How to avoid this: if you know you have a flight the next day, always have a backup alarm and get to the airport at least one hour early, accounting for traffic and unexpected delays.
What to do if you miss your flight and it wasn’t your fault: if you took all the precautions and you missed your flight because it was overbooked or the airline canceled it, you can get your money back or reschedule your flight, depending on each airline’s policy. There are companies that deal with these situations, so if you’re not sure how to navigate all that paperwork, they can help.
Road trips are fun, but taking your car on vacation with you does increase the risk of accidents. Spending your vacation looking for mechanics and worrying about compensation is never exciting, so try to take a few measures in advance:
How to prevent this: make sure you have extensive auto insurance and take your car to a mechanic to make sure it’s in top condition. Change the oil and filter, make sure you have a spare tire, replace the brake pads and get confirmation that your car can withstand a long trip. Once you get to your destination, drive safer than usual and look up information on the worst traffic jams and local road conditions.
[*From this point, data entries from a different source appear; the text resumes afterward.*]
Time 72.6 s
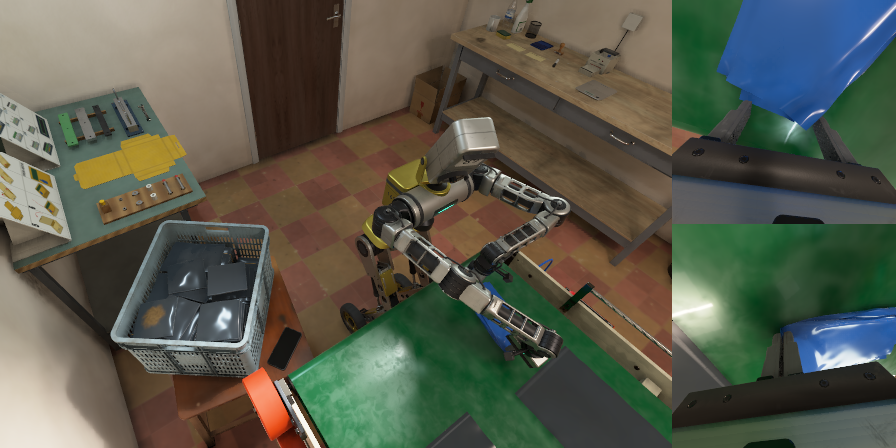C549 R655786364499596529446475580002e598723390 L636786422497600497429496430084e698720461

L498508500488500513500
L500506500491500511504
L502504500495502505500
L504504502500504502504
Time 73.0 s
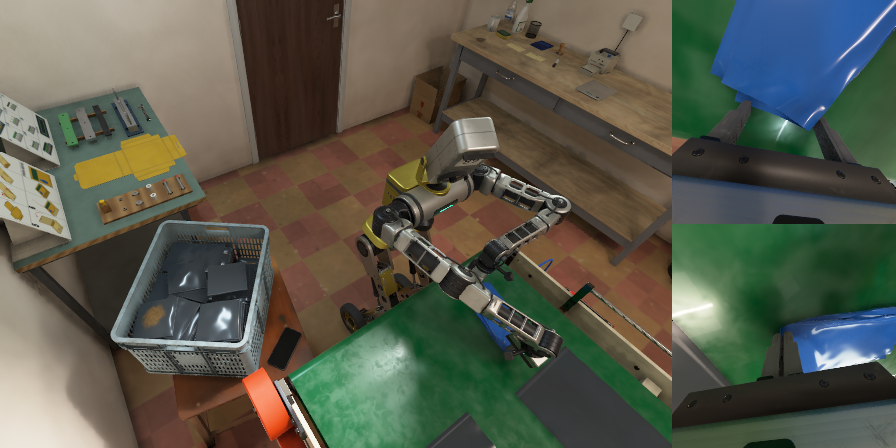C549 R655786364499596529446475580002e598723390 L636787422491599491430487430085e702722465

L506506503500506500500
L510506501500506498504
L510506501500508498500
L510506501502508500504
What to do if you’re involved in a car accident on vacation: call your insurance company as soon as the accident occurs. Emotions and stress run high when this happens, so try as much as possible to avoid negotiating with the other party involved and don’t get into conflicts.
We all want to explore unique, exotic places, but sometimes the most interesting travel destinations are dealing with dangerous political unrest.
How to prevent this: check your local government website to check if there are any warnings in place for the country you are about to visit. If there are, cancel or delay your vacation, because this isn’t something to take lightly. You can get seriously hurt or get involved in diplomatic conflicts.
What to do if you’re caught up in political unrest: if there were no warnings in place when you left, but something happened in the meantime, the best thing to do is not get involved. Avoid areas where people are protesting, don’t have debates with the locals about it and stay at the hotel until things clear out. If the political unrest could lead to your flight back being delayed, contact the local embassy for support.